Second District, Division 4 Affirms Lower Court’s Section 6147 Ruling.
Contingency fee retention agreement modifications must meet with Business and Professions Code section 6147’s requirements for the contents of the agreement. If not, the modification likely will be found unenforceable, meaning that the attorney will lose the added fees that would have stemmed from a valid modification. The next case illustrates the dire consequences from not complying with section 6147.
The Second District, Division 4, in Hellinger v. Osborne, Case No. B214216 (2d Dist., Div. 4 Sept. 24, 2010) (unpublished), affirmed a trial court’s determination that a contingency fee attorney was not entitled to enforce a settlement agreement with a modified 50% contingency fee but could only enforce the original retainer agreement allowing for a 40% recovery after arbitration.
The reason? The modified agreement did not comply with section 6147, because it was never signed by the lawyer and it did not state that the contingency fee was negotiable (the modification was contained in a settlement agreement signed by the client alone). Although the original retention agreement was compliant, the modification did not comply with 6147 so that the modified fee arrangement could not be enforced. (Stroud v. Tunzi, 160 Cal.App.4th 377, 383 (2008).)

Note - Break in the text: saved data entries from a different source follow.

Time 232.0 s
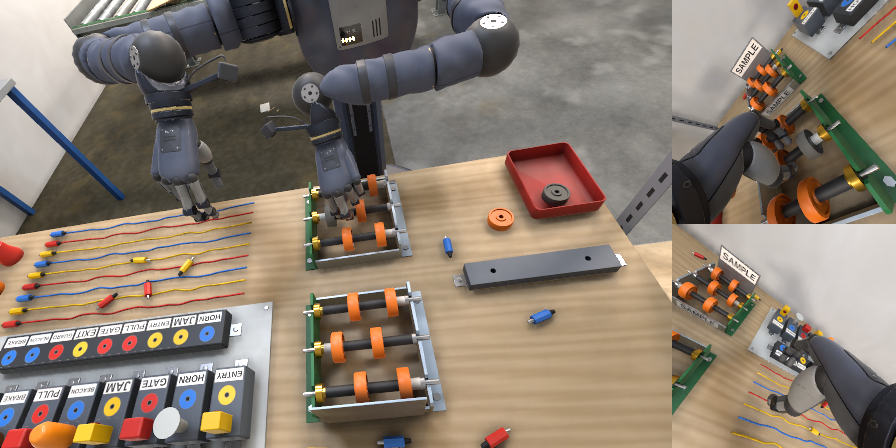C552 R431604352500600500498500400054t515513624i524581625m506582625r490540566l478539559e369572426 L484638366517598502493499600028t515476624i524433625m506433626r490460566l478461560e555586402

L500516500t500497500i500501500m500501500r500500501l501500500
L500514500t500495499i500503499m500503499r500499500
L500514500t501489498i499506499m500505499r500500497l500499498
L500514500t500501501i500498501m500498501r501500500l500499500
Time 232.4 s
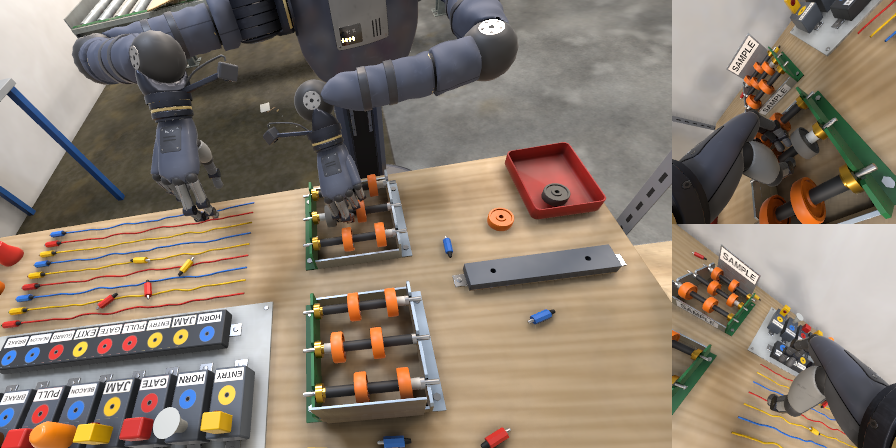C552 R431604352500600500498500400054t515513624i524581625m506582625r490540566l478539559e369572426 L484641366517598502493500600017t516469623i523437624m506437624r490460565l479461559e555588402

Lawyer argued that Stroud made new law in 2008 so that it should not be applied retroactively. Nope, said the appellate court, it did not create a new rule that prevented it from being applied.
Also, the “substantial compliance” argument by lawyer was rejected because section 6147 sets forth requirements that are not excusable in nature. (Stroud, supra, 160 Cal.App.4th at 383.)
The result was that the losing lawyer lost about $87,000 in the case of the unenforceable contingency fee modification.